GitLab pages deployment
A site could also be deployed on another GitLab server with "GitLab pages" enabled. For example, if the repository is pushed to https://gitlab.com/, the GitLab CI/CD system there will automatically pick it up and publish it.
Then DNS needs to be tweaked to point there as well.
Reference
The status.tpo
dashboard is built with cstate, which is a theme
for the Hugo static site generator.
Installation
See the instructions on how to setup a local development environment and the design section for more information on how this is setup.
SLA
This service should be highly available. It should support failure from one or all point of presence: if all fail, it should be easy to deploy it to a third-party provider.
Design
The status site is part of the static mirror system and is built with Jenkins jobs, from a git repository on the git server. This was setup this way because that is how every other static website is currently built.
This involved:
- a new static component owned by
torwww
(in thetor-puppet.git
repository) - a new build script in the jenkins/tools.git repository
- a new build job in the jenkins/jobs.git repository
- a new entry in the ssh wrapper in the admin/static-builds.git repository
- a new gitolite repository with hooks to ping the Jenkins server and mirror to GitLab
We also considered using GitLab CI for deployment but (a) GitLab pages is not yet setup and (b) it doesn't integrate well with the static mirror system for now. See the broader discussion of the static site system improvements.
Issues
There is no issue tracker specifically for this project, File or search for issues in the team issue tracker.
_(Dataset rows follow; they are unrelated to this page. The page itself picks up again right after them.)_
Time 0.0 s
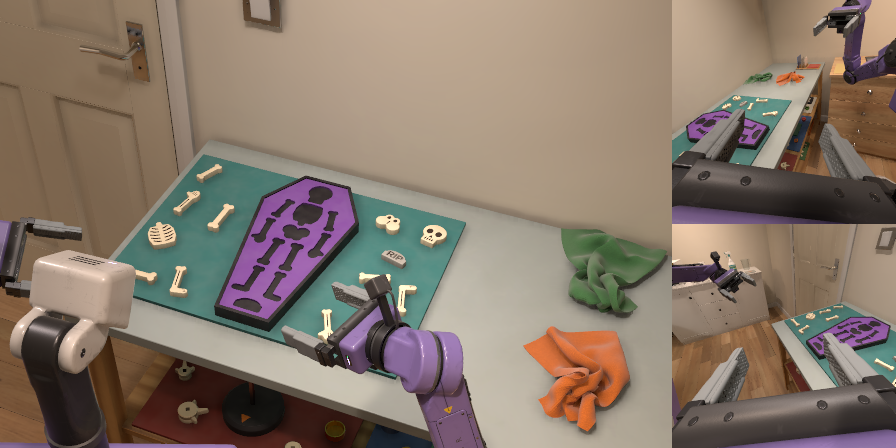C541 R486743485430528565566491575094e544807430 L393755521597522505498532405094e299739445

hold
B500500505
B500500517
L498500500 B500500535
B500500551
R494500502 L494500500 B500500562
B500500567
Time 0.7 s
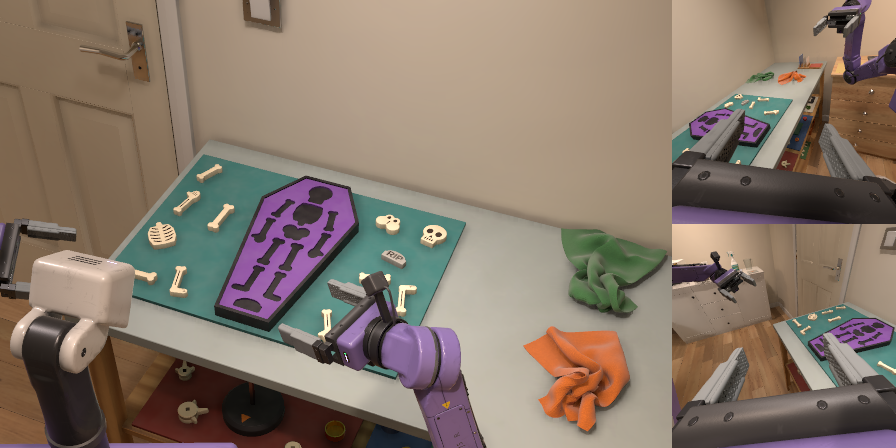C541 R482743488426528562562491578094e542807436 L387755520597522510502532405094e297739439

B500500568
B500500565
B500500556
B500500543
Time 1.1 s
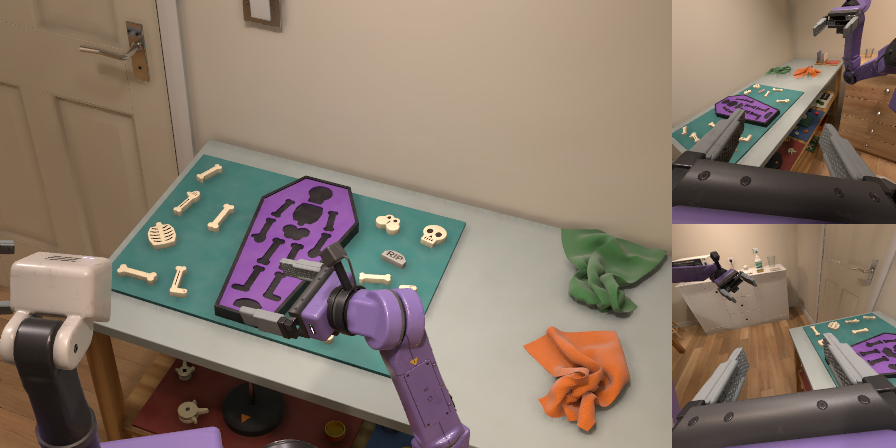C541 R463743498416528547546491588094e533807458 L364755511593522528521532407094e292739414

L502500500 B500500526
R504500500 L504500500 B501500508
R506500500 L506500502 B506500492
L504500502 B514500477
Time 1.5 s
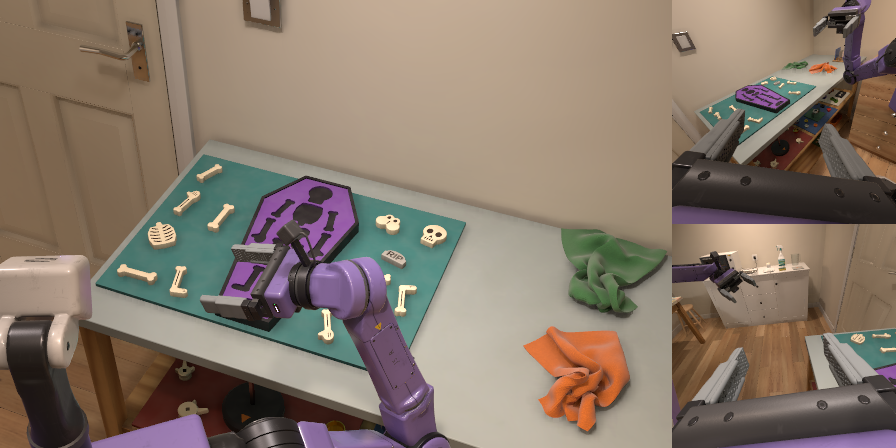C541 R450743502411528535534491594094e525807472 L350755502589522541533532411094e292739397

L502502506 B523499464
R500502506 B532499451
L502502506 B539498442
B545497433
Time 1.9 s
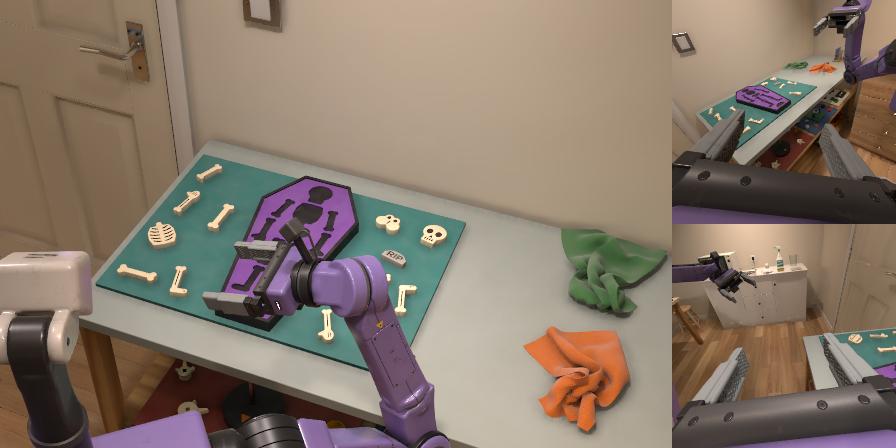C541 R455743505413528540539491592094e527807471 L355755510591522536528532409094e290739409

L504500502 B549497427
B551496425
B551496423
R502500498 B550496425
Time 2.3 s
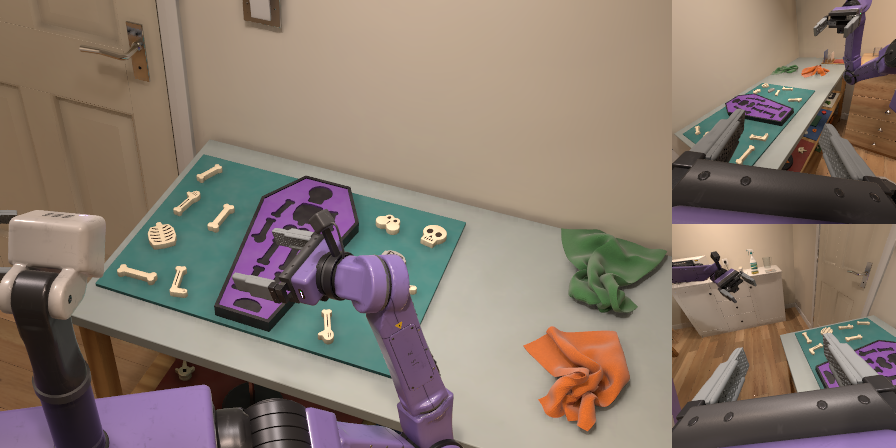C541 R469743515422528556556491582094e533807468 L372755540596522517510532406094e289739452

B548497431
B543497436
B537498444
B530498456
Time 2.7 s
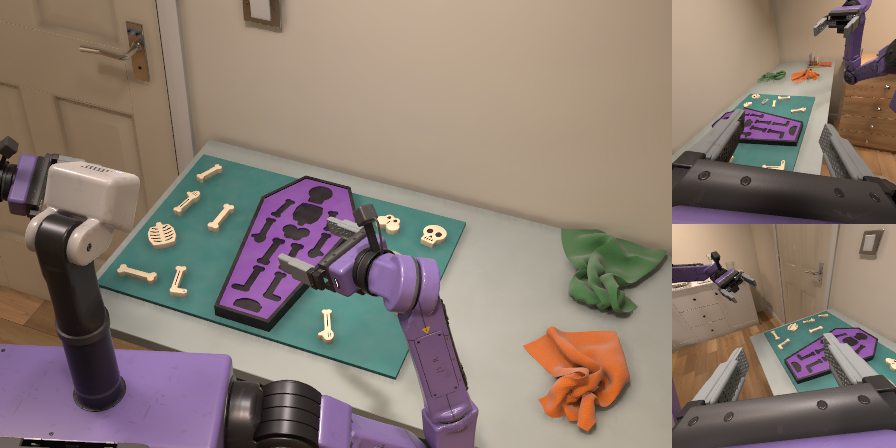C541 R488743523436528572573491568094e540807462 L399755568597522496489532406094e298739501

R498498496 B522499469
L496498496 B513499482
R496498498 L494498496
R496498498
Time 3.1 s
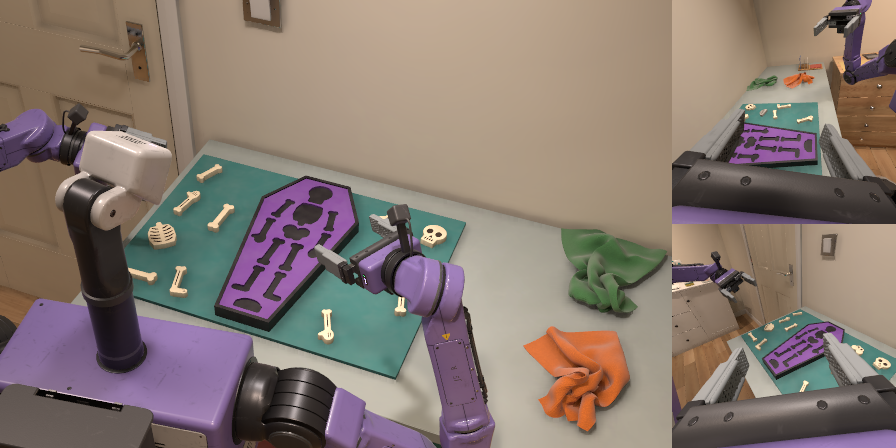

Upstream issues can be found and filed in the GitHub issue tracker.
Monitoring and testing
The site, like other static mirrors, is monitored by Nagios with
the dsa_check_staticsync
check, which ensures all mirrors are up to
date.
Logs and metrics
There are no logs or metrics specific to this service, see the static site service for details.
Backups
Does not need special backups: backed up as part of the regular static site and git services.
Other documentation
- cState home page
- demo site
- cState wiki, see in particular the usage and configuration guides
Discussion
Overview
This project comes from two places:
-
during the 2020 TPA user survey, some respondents suggested to document "down times of 1h or longer" and better communicate about service statuses
-
separately, following a major outage in the Tor network due to a DDOS, the network team and network health teams asked for a dashboard to inform tor users about such problems in the future
This is therefore a project spanning multiple teams, with different stakeholders. The general idea is to have a site (say status.torproject.org) that simply shows users how things are going, in an easy to understand form.
Goals
In general, the goal is to provide a simple interface to provide users with status updates.
Must have
- user-friendly: the public website must be easy to understand by the Tor wider community of users (not just TPI/TPA)
-
status updates and progress: "post status problem we know about
so the world can learn if problems are known to the Tor team."
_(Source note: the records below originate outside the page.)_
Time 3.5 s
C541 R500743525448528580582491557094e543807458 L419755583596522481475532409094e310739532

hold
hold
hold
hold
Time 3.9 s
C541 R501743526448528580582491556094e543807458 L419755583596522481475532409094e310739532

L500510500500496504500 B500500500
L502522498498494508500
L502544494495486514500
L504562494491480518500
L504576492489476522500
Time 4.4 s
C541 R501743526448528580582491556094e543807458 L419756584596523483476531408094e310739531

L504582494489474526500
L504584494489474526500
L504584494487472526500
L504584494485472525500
- example: "[recent] v3 outage where we could have put out a small FAQ right away (go static HTML!) and then update the world as we figure out the problem but also expected return to normal."
- multi-stakeholder: "easily editable by many of us namely likely the network health team and we could also have the network team to help out"
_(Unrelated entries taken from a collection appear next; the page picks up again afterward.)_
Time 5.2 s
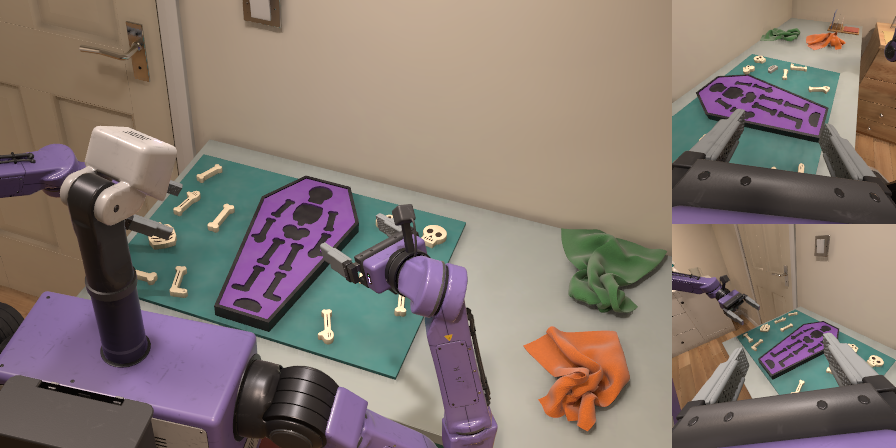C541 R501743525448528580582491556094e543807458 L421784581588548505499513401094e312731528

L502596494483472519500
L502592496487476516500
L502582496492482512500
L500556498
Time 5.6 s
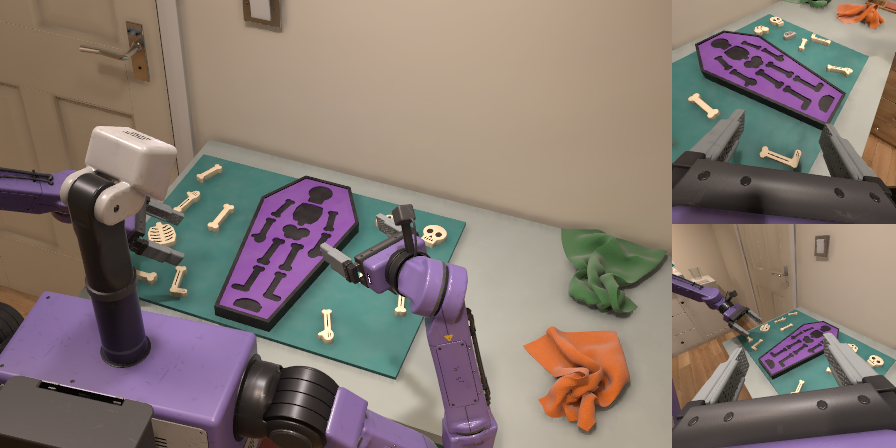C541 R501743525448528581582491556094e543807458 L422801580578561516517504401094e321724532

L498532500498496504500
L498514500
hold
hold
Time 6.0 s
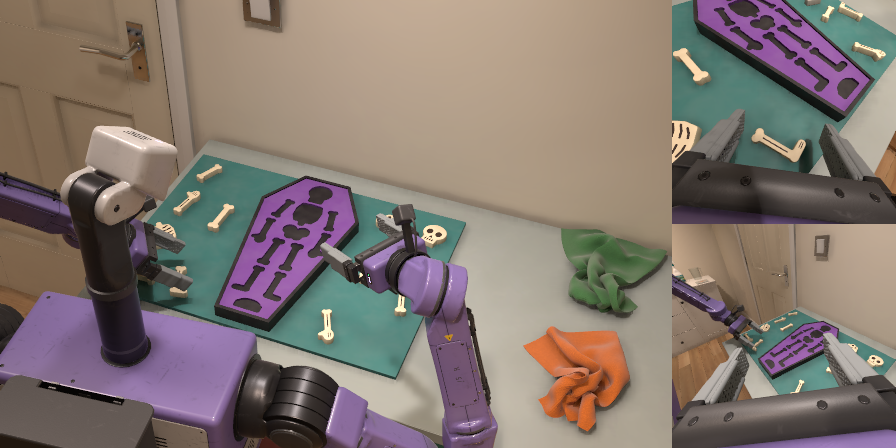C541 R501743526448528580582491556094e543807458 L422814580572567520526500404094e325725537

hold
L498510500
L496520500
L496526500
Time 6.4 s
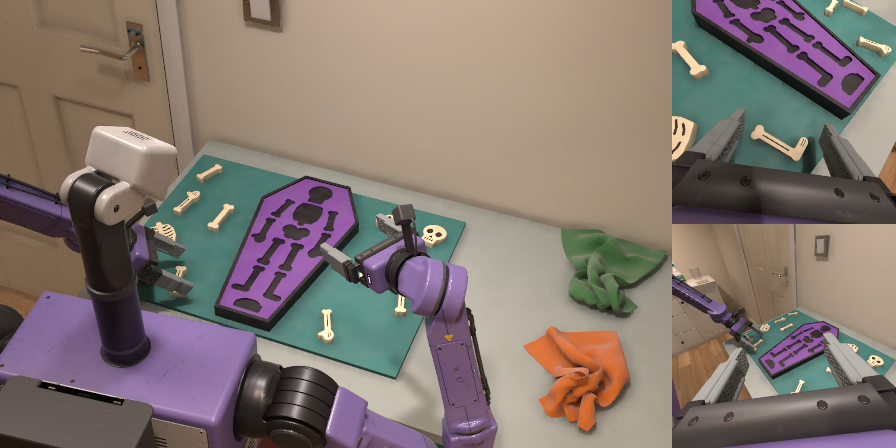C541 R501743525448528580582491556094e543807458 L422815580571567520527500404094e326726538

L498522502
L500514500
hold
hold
- simple to deploy and use: pushing an update shouldn't require complex software or procedures. editing a text file, committing and pushing, or building with a single command and pushing the HTML, for example, is simple enough. installing a MySQL database and PHP server, for example, is not simple enough.
- keep it simple
- free-software based
Nice to have
- deployment through GitLab (pages?), with contingency plans
- separate TLD to thwart DNS-based attacks against torproject.org
- same tool for multiple teams
- per-team filtering
- RSS feeds
- integration with social media?
- responsive design
Non-Goals
- automation: updating the site is a manual process. no automatic reports of sensors/metrics or Nagios, as this tends to complicate the implementation and cause false positives
Approvals required
TPA, network team, network health team.